You will need the terra and sf packages installed. We will also make an interactive map with terra, which requires the leaflet package to be installed, and we will need the dplyr package for data manipulation.

install.packages(c("sf", "terra", "leaflet", "dplyr", "tmap"))

If you have problems, there are more details about installing terra here and sf here.

We can now load the packages:

library(dplyr)
library(terra)
library(sf)
library(tmap)

Spatial data

There are basically two types of spatial data: vector and raster

Vector data

Can be points, lines or polygons.
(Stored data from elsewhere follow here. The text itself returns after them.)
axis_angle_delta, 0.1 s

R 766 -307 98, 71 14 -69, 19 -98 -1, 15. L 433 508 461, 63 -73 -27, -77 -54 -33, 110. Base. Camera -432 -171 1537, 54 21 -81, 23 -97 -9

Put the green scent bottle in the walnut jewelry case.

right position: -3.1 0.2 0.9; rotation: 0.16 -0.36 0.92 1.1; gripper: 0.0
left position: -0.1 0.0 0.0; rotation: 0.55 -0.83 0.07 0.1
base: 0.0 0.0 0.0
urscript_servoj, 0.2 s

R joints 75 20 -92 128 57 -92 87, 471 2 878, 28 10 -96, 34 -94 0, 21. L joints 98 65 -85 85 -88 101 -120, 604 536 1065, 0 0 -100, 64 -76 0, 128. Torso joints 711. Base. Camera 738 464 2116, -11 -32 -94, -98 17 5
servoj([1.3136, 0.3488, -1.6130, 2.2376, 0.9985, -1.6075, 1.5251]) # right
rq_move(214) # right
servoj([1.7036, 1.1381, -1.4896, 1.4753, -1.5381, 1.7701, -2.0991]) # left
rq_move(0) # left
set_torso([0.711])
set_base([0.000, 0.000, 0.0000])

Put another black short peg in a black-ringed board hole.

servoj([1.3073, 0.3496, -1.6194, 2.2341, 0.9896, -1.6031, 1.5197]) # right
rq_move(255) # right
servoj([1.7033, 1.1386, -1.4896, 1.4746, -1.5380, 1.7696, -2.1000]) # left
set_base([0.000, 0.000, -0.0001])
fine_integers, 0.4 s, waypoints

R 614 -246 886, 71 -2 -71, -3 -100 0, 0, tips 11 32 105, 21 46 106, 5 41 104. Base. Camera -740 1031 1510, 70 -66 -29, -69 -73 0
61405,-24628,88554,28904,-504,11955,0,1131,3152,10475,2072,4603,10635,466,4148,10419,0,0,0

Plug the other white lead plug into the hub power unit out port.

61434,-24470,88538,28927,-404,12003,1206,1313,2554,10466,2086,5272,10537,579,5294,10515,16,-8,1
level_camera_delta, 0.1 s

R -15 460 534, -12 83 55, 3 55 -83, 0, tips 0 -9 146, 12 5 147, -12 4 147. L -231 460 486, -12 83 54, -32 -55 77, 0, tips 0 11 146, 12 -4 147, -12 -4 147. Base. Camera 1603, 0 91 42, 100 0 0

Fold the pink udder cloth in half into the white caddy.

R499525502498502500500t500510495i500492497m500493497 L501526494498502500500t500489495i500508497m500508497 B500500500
Vectors are useful for representing things like survey locations, rivers, and boundaries.

Code
pts <- rbind(c(3.2,4), c(3,4.6), c(3.8,4.4), c(3.5,3.8), c(3.4,3.6), c(3.9,4.5)) |>
  vect()

lnes <- as.lines(vect(rbind(c(3,4.6), c(3.2,4), c(3.5,3.8)))) |>
  rbind(as.lines(vect(rbind(c(3.9, 4.5), c(3.8, 4.4), c(3.5,3.8), c(3.4,3.6)))))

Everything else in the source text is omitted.